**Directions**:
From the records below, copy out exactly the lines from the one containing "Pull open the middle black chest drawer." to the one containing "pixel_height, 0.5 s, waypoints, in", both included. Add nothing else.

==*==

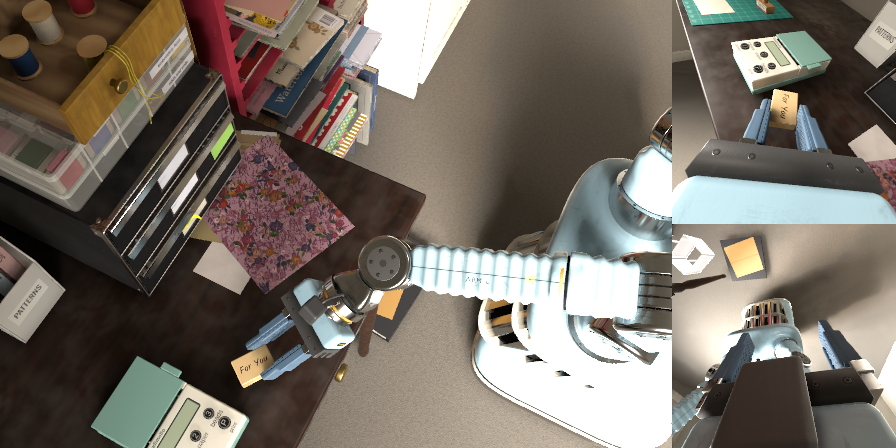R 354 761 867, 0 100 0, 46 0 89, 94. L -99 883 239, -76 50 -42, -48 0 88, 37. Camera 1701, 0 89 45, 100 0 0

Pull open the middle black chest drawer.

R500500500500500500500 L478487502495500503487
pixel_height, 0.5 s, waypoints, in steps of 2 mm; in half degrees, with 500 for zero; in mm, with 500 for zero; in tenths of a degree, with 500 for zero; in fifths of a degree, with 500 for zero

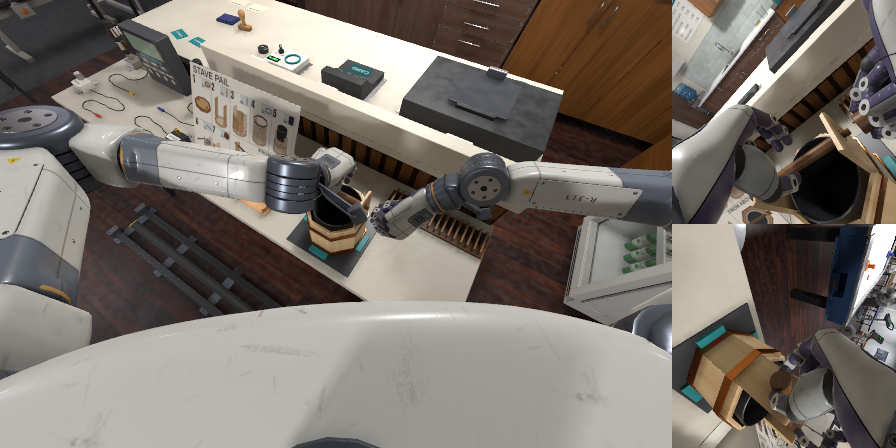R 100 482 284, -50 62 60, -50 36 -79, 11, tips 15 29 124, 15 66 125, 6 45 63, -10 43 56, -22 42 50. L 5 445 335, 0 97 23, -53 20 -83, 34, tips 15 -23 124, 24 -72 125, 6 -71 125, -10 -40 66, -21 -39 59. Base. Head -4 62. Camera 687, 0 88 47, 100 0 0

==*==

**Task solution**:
Pull open the middle black chest drawer.

R500500500500500500500 L478487502495500503487
pixel_height, 0.5 s, waypoints, in steps of 2 mm; in half degrees, with 500 for zero; in mm, with 500 for zero; in tenths of a degree, with 500 for zero; in fifths of a degree, with 500 for zero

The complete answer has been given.